More recently, researchers showed that this process can also work without c-Myc, a gene associated with cancer risk. Today, many scientists use the three-gene version, OSK, to study partial cellular reprogramming. When activated only briefly, OSK appears to make cells younger without fully turning them back into stem cells. 

Cellular Reprogramming Induces Heart Cell Division 

For CMs to proliferate and regenerate the heart, they must duplicate. To fully duplicate, they must divide. However, a key reason that adult hearts fail to meaningfully regenerate is that CMs do not readily divide. For this reason, the Chinese Academy of Medical Sciences researchers tested whether cellular reprogramming increases the division of CMs. 

To induce cellular reprogramming, the researchers administered the OSK genes using gene therapy. The researchers also implemented a system that causes cells to fluoresce green or red when they fully divide. Remarkably, they found that the OSK gene therapy increased the number of single-colored cells, indicating the division of CMs. 

Dismantling Barriers

The barriers that keep CMs from dividing are called sarcomeres—highly ordered structures composed of protein filaments that generate force and allow the heart to pump blood. The researchers found that the OSK gene therapy dismantled the proteins associated with sarcomeres, suggesting that cellular reprogramming alleviates the structural barriers that make it difficult for CMs to divide. 

Nevertheless, the heart’s ability to pump blood eventually deteriorated after about a month of therapy. The increase in sarcomere disassembly and cell division occurred when the mice were 14 days old (~9 human years), and there were no signs of heart defects. However, when the mice reached 28 days old  (~12 human years), the researchers found that mice injected with the OSK genes showed signs of premature heart aging. 

These findings demonstrate that cellular reprogramming improves the capacity of the heart to regenerate, but if activated for too long, the cellular reprogramming genes can damage the heart.   

Cellular Reprogramming Improves Heart Regeneration Following Heart Attack 

To test whether cellular reprogramming can regenerate the heart, the Chinese Academy researchers used a heart attack mouse model. During a heart attack, CMs lose oxygen and many die. In turn, the damaged area is usually replaced by scar tissue instead of new heart muscle tissue. However, if the CMs could divide and replace the dead CMs, they might be able to regenerate the heart muscle tissue and reduce scar tissue. 
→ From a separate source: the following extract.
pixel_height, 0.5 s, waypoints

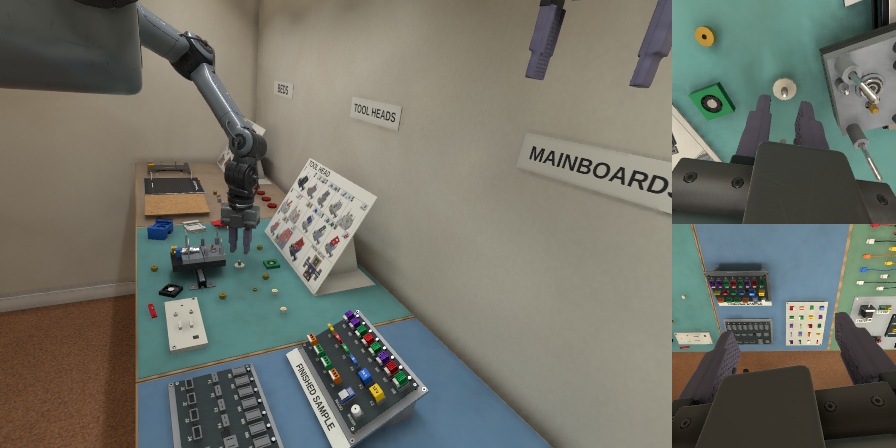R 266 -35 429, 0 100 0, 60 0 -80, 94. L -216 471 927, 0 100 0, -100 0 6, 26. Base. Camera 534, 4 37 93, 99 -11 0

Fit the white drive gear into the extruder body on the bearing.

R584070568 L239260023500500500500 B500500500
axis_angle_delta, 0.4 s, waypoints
To trigger a heart attack in adult mice, the researchers temporarily blocked the coronary artery, which is the main artery supplying blood to the heart. Following the heart attack, the researchers administered the OSK gene therapy. Strikingly, while the blood-pumping function of the heart was diminished from the injury, it was improved by cellular reprogramming. Namely, the OSK gene therapy led to an increase in the volume of blood pumped by the most muscular chamber of the heart, the left ventricle. 

Crucially, the researchers found that the OSK gene therapy reduced heart scarring. The cellular reprogramming therapy also increased the number of proliferating cells near the site of damage, suggesting that the OSK gene therapy regenerates heart tissue. Based on these findings, the authors of the study conclude that cellular reprogramming promotes CM proliferation, heart muscle tissue regeneration, and functional recovery following a heart attack. 
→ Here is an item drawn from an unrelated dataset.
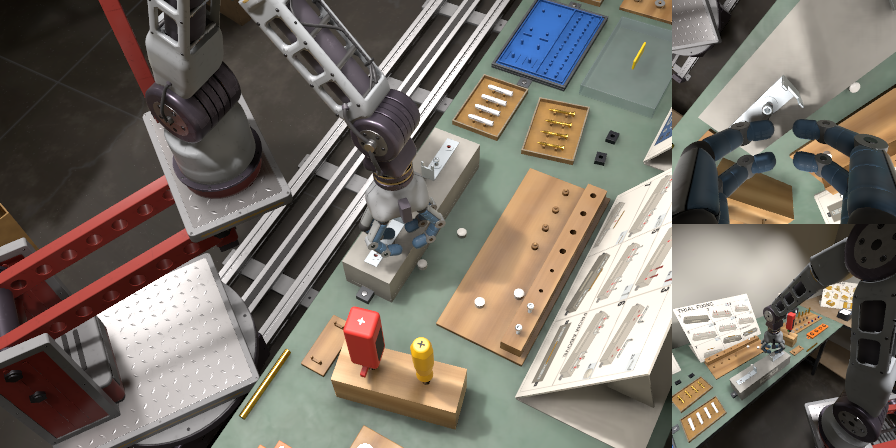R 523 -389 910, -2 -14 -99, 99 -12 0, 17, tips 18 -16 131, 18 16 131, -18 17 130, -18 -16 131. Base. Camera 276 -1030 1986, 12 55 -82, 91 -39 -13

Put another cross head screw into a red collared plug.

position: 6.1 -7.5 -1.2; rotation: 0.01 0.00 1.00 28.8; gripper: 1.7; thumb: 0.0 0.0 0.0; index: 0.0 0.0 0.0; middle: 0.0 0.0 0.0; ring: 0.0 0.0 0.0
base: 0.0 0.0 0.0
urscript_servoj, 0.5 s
Testing Partial Cellular Reprogramming in Humans 

According to Harvard Medical School, rising heart attack survival rates have increased the proportion of individuals with scarred and damaged hearts, contributing to an increase in heart failure. Heart attack survivors suffer from irregular heartbeats, fatigue, chest pain, reduced physical capacity, anxiety, and depression. It follows that regenerating the heart after a heart attack could lower the incidence of these adverse effects. 
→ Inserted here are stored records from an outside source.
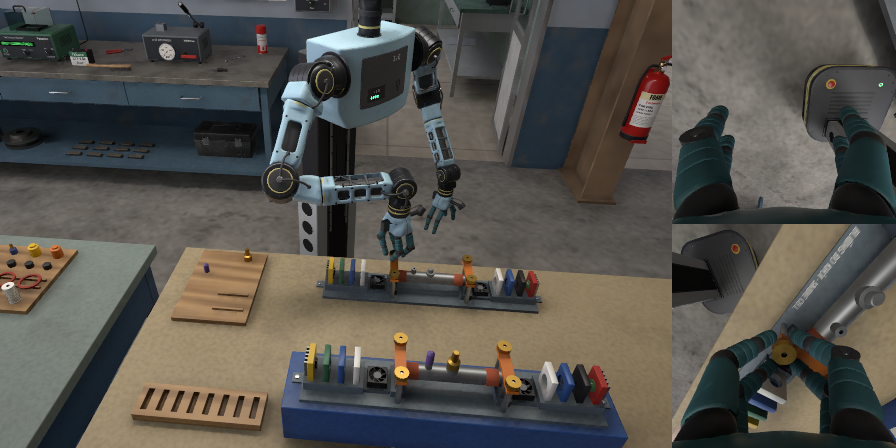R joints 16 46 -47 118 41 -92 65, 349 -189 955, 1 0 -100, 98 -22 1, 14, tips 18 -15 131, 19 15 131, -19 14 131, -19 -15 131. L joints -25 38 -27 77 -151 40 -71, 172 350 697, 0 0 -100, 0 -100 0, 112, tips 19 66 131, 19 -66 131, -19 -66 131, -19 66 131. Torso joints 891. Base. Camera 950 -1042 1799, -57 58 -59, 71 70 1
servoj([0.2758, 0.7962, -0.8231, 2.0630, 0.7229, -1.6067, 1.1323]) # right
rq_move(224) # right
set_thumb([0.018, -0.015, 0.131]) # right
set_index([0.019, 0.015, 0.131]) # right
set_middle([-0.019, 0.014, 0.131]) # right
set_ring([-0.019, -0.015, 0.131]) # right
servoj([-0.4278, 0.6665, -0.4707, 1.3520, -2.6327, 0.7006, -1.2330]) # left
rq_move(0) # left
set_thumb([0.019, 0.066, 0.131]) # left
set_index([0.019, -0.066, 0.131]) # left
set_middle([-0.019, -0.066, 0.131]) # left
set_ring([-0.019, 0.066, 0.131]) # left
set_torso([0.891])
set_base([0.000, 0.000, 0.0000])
Whether cellular reprogramming gene therapy can alleviate heart attack-induced heart damage and scarring in humans remains to be tested. The FDA (Federal Drug Administration) recently approved the first human trial for testing partial cellular reprogramming gene therapy on the retina. If this trial is successful, it may open the door for testing partial cellular reprogramming gene therapy on heart attack survivors.